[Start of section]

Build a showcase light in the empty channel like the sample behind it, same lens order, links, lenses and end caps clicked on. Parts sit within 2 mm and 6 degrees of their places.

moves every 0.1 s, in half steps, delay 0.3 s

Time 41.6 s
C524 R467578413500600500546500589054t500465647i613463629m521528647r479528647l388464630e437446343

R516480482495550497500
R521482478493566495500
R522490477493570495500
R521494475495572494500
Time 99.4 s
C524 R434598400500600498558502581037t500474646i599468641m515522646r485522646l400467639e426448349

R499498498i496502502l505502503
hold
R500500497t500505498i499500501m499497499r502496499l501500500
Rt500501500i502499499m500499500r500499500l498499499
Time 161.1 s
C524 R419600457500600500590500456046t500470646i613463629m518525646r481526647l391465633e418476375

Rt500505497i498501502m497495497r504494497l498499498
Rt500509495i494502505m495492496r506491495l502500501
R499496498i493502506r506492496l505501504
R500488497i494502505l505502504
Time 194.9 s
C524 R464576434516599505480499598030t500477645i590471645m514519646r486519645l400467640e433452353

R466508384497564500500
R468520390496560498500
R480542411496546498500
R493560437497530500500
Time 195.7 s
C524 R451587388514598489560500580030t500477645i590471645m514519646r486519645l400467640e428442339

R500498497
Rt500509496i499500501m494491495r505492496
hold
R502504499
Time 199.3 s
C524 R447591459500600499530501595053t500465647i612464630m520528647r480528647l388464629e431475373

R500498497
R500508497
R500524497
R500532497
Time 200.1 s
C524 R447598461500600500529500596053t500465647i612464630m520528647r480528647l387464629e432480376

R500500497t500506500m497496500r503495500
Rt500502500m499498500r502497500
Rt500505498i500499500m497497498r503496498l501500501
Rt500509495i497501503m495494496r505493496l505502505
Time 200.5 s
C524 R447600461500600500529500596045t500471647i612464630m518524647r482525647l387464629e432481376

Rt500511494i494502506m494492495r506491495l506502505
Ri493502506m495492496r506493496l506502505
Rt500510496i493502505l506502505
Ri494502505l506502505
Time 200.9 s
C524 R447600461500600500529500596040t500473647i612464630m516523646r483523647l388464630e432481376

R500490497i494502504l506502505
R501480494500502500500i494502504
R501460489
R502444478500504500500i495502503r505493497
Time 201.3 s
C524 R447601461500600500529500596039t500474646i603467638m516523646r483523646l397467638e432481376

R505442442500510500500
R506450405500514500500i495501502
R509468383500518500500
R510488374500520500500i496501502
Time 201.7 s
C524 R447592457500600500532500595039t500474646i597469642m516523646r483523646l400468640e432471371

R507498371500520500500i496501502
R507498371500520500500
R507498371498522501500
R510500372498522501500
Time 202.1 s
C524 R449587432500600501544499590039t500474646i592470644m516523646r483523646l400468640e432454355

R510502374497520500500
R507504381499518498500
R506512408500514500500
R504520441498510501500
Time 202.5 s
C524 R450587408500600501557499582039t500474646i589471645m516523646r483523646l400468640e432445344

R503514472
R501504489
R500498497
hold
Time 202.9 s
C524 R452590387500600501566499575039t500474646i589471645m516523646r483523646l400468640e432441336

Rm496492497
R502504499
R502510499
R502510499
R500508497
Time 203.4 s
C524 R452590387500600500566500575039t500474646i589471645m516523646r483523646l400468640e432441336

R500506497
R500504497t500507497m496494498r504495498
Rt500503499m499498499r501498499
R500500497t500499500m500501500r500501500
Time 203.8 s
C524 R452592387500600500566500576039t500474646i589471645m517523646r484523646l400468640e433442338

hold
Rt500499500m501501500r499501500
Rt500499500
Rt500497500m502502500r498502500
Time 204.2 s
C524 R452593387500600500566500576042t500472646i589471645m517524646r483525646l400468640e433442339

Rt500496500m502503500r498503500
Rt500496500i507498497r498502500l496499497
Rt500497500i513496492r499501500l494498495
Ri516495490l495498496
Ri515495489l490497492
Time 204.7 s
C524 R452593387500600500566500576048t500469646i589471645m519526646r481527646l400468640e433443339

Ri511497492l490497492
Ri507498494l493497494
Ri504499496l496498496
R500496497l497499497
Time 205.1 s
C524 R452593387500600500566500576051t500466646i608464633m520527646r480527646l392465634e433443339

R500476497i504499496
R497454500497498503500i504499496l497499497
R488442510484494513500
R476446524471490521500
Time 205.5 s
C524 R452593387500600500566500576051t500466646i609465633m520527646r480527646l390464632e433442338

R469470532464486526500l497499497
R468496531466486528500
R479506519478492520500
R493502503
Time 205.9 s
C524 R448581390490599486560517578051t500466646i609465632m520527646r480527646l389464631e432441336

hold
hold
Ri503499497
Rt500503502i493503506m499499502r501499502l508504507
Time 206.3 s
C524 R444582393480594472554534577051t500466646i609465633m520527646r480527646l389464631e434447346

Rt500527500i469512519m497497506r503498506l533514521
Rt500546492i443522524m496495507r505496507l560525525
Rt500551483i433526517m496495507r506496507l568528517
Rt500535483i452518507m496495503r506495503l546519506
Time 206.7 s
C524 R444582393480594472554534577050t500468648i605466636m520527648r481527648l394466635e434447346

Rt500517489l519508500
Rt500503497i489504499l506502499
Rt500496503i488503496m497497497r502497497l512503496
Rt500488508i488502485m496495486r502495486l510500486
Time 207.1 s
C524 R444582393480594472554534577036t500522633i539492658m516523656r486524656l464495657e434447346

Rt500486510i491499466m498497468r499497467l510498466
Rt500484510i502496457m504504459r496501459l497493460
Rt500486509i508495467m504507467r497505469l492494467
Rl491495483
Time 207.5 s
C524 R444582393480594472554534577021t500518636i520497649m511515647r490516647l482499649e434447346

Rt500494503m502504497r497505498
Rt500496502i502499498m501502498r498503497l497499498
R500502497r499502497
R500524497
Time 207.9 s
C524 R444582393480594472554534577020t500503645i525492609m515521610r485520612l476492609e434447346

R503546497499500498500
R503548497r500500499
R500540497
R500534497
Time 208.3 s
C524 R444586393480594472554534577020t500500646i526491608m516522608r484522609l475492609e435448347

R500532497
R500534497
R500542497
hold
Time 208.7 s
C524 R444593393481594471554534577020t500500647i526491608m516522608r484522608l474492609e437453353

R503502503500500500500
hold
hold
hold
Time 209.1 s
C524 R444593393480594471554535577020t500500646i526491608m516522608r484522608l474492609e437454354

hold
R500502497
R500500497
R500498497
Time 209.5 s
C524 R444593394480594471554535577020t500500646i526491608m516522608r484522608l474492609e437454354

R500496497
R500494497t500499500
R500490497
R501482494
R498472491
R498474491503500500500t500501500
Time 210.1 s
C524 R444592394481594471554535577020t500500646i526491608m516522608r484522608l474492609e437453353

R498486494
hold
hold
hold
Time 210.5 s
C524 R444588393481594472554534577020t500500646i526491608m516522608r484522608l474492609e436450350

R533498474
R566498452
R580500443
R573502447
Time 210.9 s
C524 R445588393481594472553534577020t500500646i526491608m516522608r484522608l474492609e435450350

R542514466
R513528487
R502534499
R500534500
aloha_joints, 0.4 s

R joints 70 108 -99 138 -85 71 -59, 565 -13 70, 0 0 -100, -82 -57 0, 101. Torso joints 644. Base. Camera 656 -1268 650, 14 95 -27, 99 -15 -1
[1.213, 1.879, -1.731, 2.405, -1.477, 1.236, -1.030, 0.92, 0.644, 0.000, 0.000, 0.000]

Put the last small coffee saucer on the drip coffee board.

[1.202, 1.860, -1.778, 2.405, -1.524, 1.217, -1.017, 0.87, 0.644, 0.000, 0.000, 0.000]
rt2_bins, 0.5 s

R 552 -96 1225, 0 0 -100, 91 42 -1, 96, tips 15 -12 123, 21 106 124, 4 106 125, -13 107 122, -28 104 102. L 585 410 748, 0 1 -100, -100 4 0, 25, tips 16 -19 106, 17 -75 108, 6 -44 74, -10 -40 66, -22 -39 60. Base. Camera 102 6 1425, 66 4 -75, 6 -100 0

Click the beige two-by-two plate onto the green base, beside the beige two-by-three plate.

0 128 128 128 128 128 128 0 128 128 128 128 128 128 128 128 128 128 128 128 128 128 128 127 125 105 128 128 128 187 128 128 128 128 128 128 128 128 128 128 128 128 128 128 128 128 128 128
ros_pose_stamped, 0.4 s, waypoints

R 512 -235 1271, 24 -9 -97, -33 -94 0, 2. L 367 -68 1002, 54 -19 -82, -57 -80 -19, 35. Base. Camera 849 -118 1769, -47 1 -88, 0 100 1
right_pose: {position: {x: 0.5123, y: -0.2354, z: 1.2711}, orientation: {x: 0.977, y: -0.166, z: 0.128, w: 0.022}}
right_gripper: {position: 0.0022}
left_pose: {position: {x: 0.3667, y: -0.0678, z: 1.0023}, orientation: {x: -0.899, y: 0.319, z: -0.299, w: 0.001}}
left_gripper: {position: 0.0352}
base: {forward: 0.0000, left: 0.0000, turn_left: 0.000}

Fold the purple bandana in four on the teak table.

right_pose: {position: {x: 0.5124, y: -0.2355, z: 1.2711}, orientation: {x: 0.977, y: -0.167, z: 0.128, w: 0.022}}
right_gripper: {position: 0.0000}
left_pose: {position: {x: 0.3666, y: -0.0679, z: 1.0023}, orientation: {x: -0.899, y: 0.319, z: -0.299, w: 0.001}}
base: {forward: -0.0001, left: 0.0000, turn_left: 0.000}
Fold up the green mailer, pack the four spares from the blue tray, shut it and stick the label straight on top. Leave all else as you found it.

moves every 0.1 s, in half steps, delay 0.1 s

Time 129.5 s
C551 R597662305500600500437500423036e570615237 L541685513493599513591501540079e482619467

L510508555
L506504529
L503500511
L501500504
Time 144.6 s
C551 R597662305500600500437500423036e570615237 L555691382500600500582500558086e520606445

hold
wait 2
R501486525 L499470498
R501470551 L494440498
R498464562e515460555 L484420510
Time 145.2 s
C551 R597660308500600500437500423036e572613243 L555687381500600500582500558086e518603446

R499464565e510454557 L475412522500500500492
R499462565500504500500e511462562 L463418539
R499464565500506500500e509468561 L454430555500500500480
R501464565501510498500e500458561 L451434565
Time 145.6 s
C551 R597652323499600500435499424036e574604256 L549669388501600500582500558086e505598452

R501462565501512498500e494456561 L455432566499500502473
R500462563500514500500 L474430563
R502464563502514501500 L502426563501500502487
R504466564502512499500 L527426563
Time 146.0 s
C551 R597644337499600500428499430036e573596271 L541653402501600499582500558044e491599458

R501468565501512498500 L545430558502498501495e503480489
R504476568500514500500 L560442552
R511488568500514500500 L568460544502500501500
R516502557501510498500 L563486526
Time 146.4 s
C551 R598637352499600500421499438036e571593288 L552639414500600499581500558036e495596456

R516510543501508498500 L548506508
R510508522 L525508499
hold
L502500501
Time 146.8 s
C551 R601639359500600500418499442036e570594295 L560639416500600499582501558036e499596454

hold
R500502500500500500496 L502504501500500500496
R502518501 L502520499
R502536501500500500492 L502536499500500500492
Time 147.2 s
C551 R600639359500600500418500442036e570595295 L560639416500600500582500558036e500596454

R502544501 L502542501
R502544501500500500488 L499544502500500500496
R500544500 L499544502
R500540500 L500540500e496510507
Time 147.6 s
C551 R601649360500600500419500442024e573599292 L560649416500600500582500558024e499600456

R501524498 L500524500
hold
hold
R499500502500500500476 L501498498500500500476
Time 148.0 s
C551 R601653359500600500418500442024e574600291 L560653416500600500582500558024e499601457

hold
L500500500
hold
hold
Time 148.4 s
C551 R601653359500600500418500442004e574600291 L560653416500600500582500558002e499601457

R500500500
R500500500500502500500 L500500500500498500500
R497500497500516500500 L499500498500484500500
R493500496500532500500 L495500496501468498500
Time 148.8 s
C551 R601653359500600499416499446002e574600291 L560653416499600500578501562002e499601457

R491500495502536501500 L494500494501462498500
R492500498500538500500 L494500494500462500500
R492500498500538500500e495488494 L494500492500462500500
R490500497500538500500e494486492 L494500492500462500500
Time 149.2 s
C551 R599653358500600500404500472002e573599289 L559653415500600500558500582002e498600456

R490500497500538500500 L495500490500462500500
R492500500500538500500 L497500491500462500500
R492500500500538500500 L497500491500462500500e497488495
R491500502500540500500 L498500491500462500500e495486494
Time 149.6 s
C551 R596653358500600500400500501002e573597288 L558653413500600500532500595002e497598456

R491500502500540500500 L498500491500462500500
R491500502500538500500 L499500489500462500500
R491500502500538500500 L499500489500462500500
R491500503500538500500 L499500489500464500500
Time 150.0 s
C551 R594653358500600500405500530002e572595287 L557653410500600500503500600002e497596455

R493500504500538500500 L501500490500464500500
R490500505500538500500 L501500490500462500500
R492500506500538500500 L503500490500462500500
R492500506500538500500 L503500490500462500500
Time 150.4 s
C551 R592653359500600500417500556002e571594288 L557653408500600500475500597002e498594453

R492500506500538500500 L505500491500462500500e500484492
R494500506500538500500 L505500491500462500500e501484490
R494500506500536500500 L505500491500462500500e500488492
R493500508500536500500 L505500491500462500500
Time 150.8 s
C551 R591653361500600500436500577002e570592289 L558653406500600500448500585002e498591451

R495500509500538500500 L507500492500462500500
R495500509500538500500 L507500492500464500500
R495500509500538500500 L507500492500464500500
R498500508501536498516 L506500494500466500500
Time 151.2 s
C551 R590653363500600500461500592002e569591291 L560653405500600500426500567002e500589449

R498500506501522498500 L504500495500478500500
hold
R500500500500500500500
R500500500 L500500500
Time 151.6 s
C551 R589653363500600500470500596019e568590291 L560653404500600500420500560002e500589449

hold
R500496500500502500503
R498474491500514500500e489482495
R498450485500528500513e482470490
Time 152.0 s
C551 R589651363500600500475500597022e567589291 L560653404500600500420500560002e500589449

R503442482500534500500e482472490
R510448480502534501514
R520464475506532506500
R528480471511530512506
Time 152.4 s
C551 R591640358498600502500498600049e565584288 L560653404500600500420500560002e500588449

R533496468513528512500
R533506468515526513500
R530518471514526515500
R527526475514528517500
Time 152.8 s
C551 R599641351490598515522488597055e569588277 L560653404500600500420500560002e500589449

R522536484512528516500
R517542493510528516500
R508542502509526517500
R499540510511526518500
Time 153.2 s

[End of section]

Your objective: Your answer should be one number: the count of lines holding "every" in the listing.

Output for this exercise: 2